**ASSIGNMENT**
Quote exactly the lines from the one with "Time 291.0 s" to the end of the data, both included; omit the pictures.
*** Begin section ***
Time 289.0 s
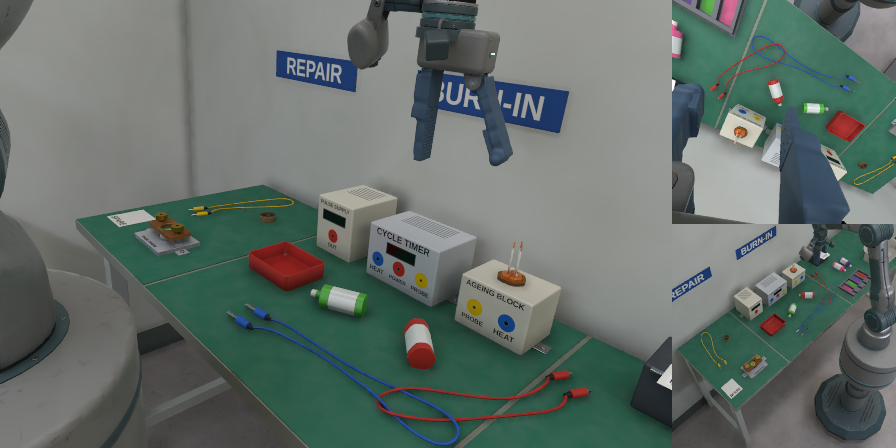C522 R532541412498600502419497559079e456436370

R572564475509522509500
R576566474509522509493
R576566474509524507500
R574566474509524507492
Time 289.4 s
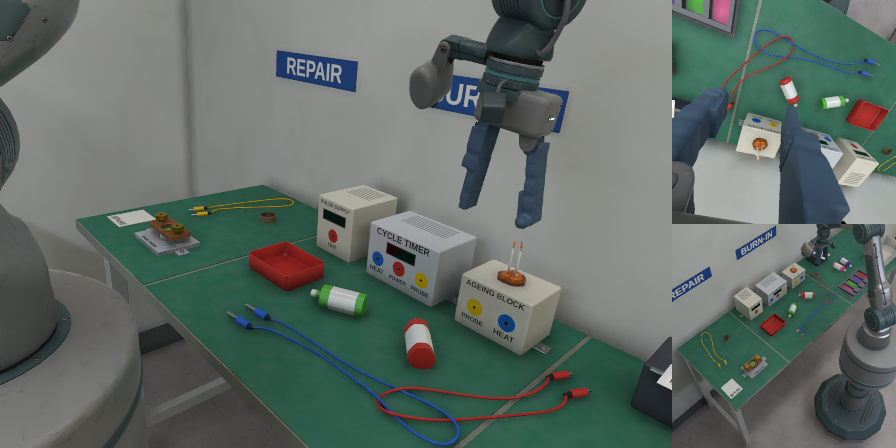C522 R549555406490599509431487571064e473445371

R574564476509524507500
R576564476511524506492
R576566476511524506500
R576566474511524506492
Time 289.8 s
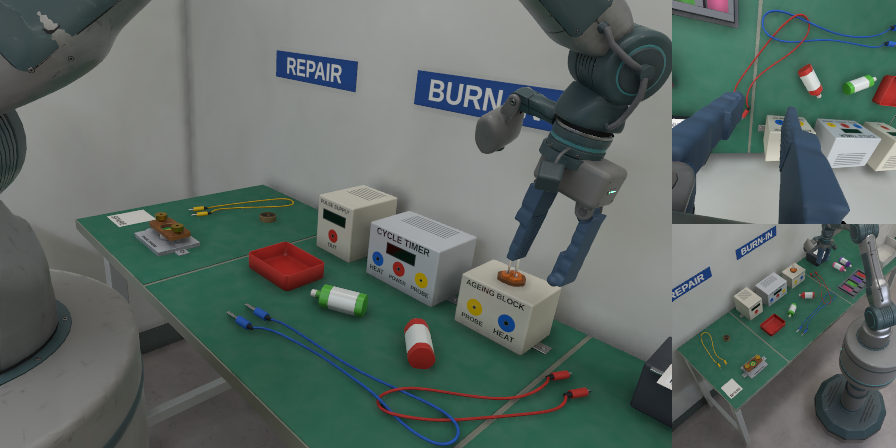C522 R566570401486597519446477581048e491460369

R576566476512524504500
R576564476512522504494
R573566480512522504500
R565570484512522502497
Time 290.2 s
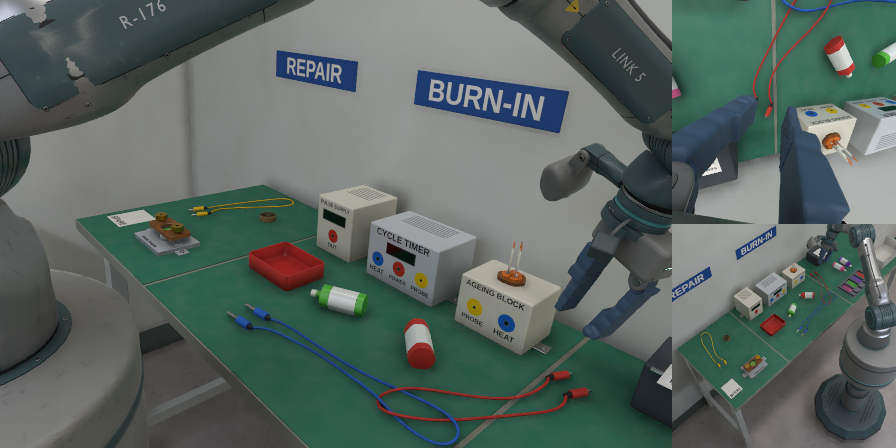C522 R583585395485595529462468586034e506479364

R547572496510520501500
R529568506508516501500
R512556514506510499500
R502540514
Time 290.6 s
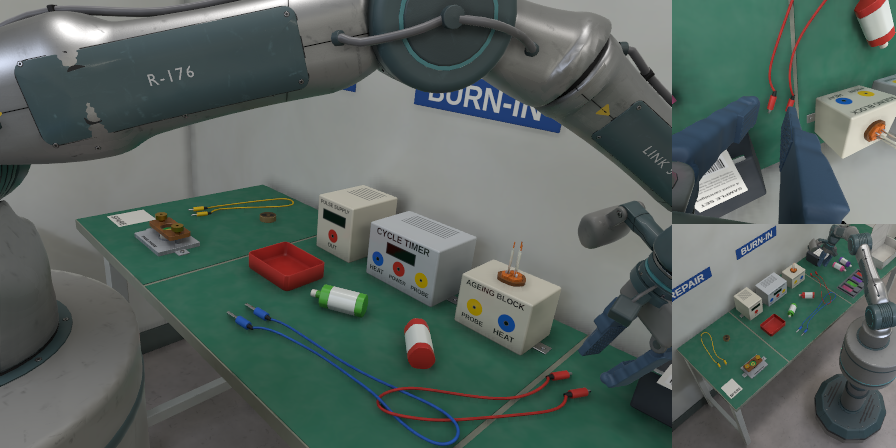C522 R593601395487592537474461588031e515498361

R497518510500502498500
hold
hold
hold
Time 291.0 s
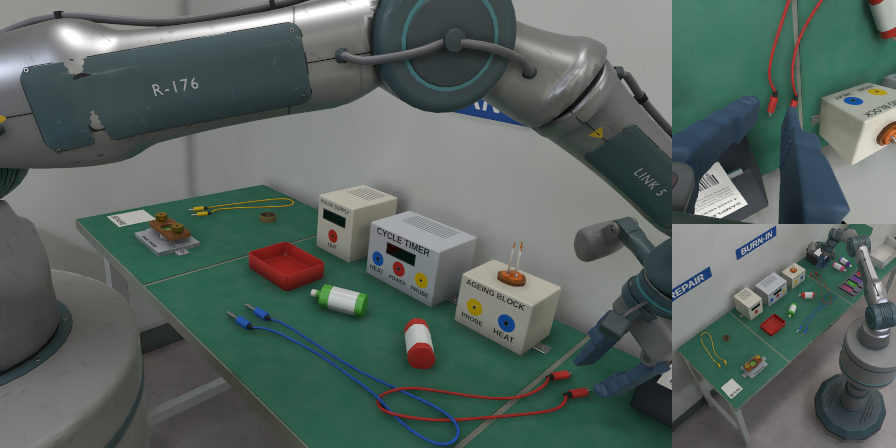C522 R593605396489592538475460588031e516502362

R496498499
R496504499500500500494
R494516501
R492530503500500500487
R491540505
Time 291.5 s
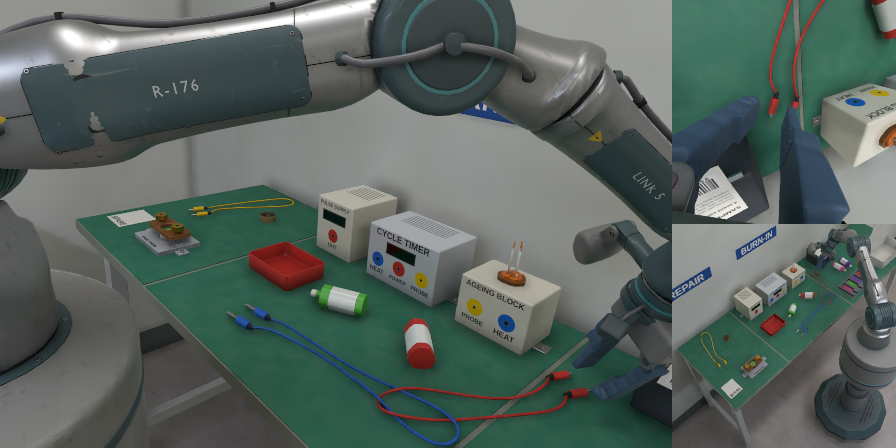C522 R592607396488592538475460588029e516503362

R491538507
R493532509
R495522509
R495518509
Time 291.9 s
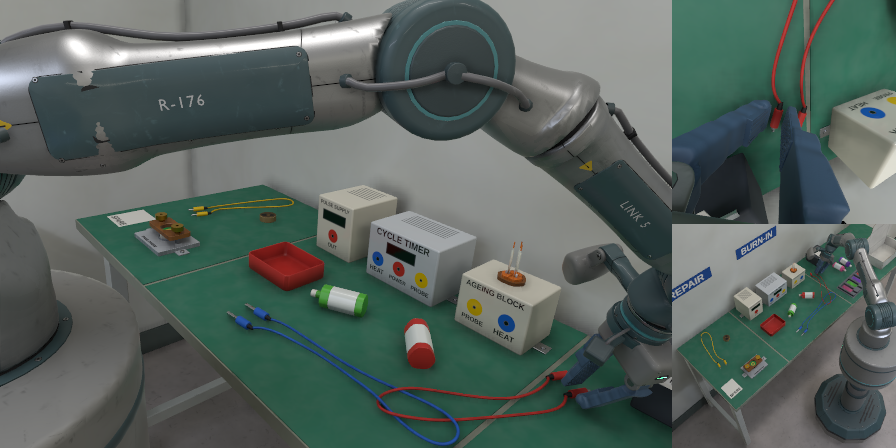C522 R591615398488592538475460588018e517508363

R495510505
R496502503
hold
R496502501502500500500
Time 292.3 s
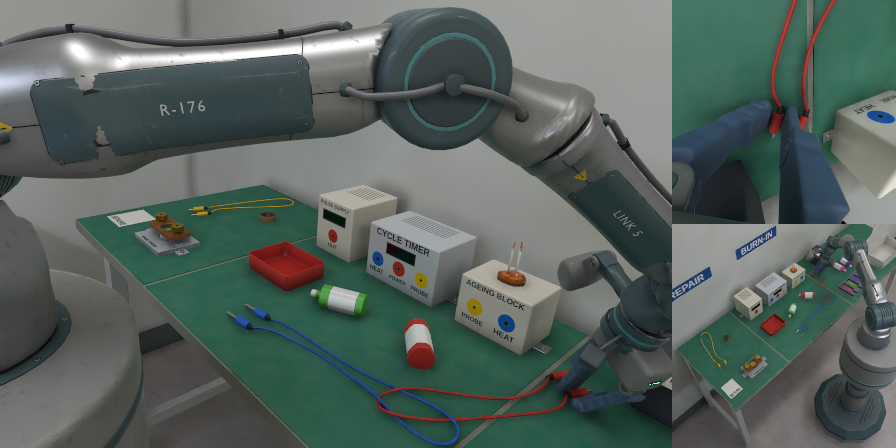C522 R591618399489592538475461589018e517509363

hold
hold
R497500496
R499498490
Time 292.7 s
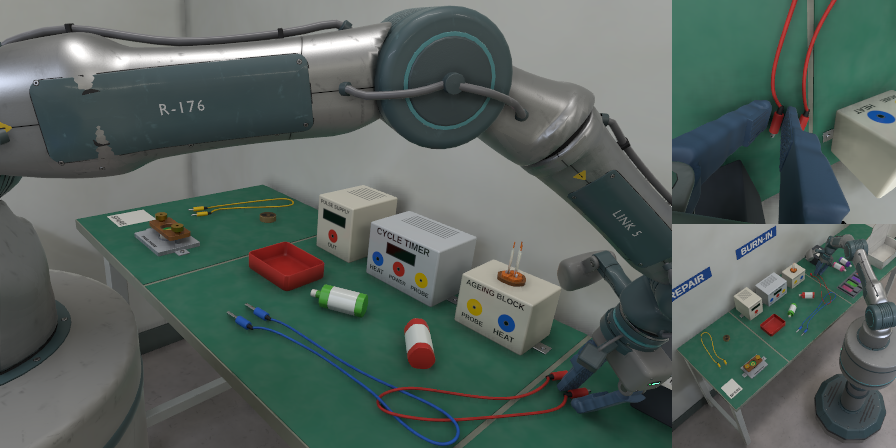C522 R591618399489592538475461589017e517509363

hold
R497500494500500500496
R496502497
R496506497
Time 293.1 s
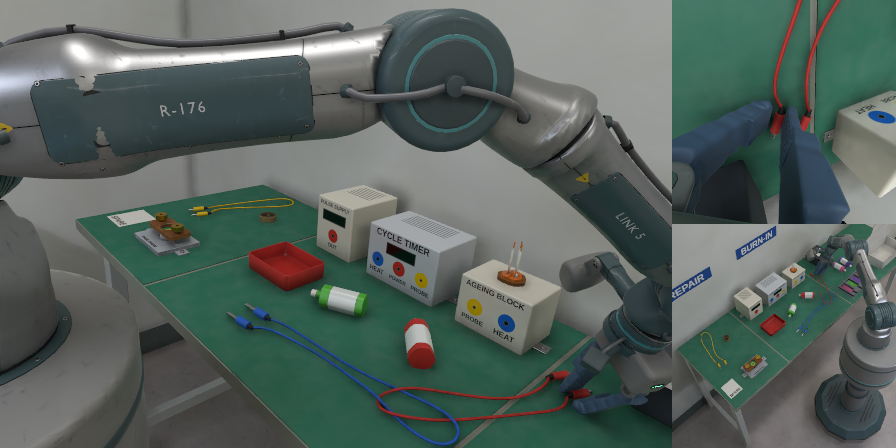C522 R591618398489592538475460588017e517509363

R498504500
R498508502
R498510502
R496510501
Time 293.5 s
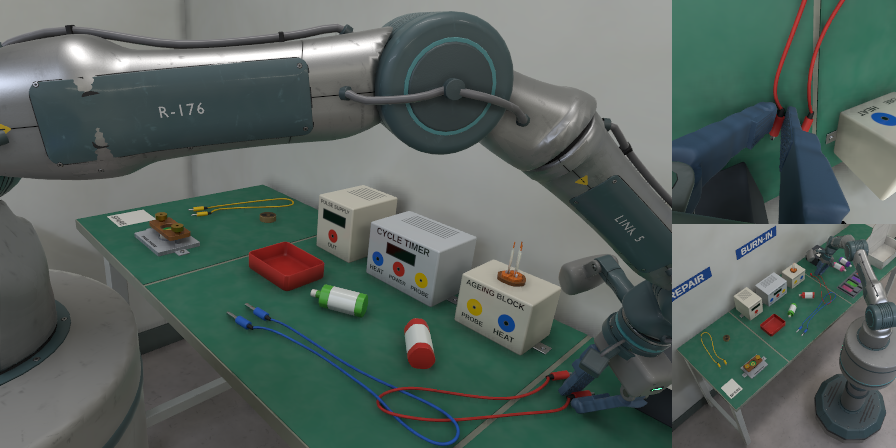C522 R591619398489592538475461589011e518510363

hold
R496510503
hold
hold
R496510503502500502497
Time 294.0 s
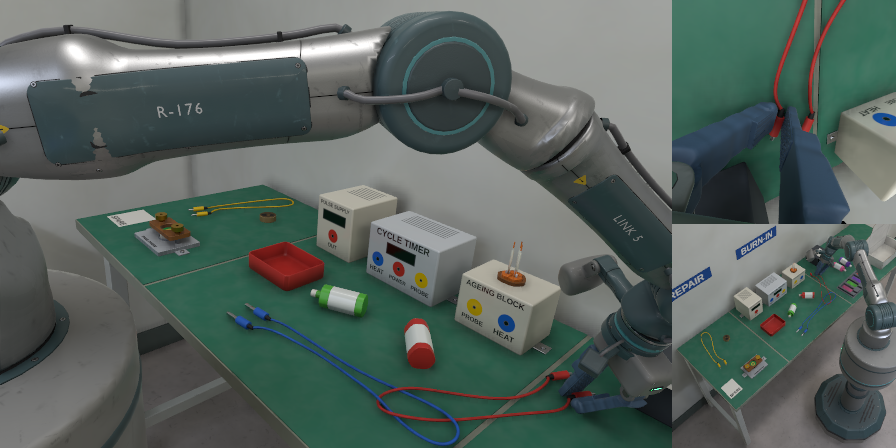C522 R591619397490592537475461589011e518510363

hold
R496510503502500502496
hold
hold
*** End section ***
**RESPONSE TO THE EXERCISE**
Time 291.0 s
C522 R593605396489592538475460588031e516502362

R496498499
R496504499500500500494
R494516501
R492530503500500500487
R491540505
Time 291.5 s
C522 R592607396488592538475460588029e516503362

R491538507
R493532509
R495522509
R495518509
Time 291.9 s
C522 R591615398488592538475460588018e517508363

R495510505
R496502503
hold
R496502501502500500500
Time 292.3 s
C522 R591618399489592538475461589018e517509363

hold
hold
R497500496
R499498490
Time 292.7 s
C522 R591618399489592538475461589017e517509363

hold
R497500494500500500496
R496502497
R496506497
Time 293.1 s
C522 R591618398489592538475460588017e517509363

R498504500
R498508502
R498510502
R496510501
Time 293.5 s
C522 R591619398489592538475461589011e518510363

hold
R496510503
hold
hold
R496510503502500502497
Time 294.0 s
C522 R591619397490592537475461589011e518510363

hold
R496510503502500502496
hold
hold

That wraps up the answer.